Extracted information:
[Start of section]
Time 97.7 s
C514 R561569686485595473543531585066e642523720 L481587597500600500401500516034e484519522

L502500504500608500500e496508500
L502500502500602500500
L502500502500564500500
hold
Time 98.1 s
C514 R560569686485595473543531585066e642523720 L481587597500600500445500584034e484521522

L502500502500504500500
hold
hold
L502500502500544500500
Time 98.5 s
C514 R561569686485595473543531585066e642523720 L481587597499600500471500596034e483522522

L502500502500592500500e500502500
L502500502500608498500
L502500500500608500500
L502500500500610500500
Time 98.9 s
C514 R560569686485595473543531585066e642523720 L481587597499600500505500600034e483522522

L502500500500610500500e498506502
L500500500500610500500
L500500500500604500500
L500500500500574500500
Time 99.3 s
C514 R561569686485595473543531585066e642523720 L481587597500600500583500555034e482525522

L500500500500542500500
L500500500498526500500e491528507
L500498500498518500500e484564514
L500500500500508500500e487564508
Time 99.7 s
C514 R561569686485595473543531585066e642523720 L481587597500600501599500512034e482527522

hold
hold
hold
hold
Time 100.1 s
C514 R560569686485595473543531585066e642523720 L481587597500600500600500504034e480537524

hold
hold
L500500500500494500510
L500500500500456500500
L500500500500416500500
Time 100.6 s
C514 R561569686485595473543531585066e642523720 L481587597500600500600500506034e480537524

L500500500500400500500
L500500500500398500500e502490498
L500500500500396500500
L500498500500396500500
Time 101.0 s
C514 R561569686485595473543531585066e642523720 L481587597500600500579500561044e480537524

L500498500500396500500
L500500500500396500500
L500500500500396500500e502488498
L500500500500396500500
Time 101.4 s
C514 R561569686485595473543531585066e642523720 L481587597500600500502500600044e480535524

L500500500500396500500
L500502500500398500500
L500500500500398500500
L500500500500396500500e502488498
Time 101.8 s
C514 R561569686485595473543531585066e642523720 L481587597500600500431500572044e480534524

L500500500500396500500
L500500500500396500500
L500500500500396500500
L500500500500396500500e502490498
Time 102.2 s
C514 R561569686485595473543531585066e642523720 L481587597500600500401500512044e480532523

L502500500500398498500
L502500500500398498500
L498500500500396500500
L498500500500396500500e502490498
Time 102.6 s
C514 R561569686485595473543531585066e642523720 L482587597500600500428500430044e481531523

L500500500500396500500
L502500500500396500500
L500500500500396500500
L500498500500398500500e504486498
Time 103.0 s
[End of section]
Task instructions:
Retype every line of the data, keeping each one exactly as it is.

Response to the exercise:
Time 97.7 s
C514 R561569686485595473543531585066e642523720 L481587597500600500401500516034e484519522

L502500504500608500500e496508500
L502500502500602500500
L502500502500564500500
hold
Time 98.1 s
C514 R560569686485595473543531585066e642523720 L481587597500600500445500584034e484521522

L502500502500504500500
hold
hold
L502500502500544500500
Time 98.5 s
C514 R561569686485595473543531585066e642523720 L481587597499600500471500596034e483522522

L502500502500592500500e500502500
L502500502500608498500
L502500500500608500500
L502500500500610500500
Time 98.9 s
C514 R560569686485595473543531585066e642523720 L481587597499600500505500600034e483522522

L502500500500610500500e498506502
L500500500500610500500
L500500500500604500500
L500500500500574500500
Time 99.3 s
C514 R561569686485595473543531585066e642523720 L481587597500600500583500555034e482525522

L500500500500542500500
L500500500498526500500e491528507
L500498500498518500500e484564514
L500500500500508500500e487564508
Time 99.7 s
C514 R561569686485595473543531585066e642523720 L481587597500600501599500512034e482527522

hold
hold
hold
hold
Time 100.1 s
C514 R560569686485595473543531585066e642523720 L481587597500600500600500504034e480537524

hold
hold
L500500500500494500510
L500500500500456500500
L500500500500416500500
Time 100.6 s
C514 R561569686485595473543531585066e642523720 L481587597500600500600500506034e480537524

L500500500500400500500
L500500500500398500500e502490498
L500500500500396500500
L500498500500396500500
Time 101.0 s
C514 R561569686485595473543531585066e642523720 L481587597500600500579500561044e480537524

L500498500500396500500
L500500500500396500500
L500500500500396500500e502488498
L500500500500396500500
Time 101.4 s
C514 R561569686485595473543531585066e642523720 L481587597500600500502500600044e480535524

L500500500500396500500
L500502500500398500500
L500500500500398500500
L500500500500396500500e502488498
Time 101.8 s
C514 R561569686485595473543531585066e642523720 L481587597500600500431500572044e480534524

L500500500500396500500
L500500500500396500500
L500500500500396500500
L500500500500396500500e502490498
Time 102.2 s
C514 R561569686485595473543531585066e642523720 L481587597500600500401500512044e480532523

L502500500500398498500
L502500500500398498500
L498500500500396500500
L498500500500396500500e502490498
Time 102.6 s
C514 R561569686485595473543531585066e642523720 L482587597500600500428500430044e481531523

L500500500500396500500
L502500500500396500500
L500500500500396500500
L500498500500398500500e504486498
Time 103.0 s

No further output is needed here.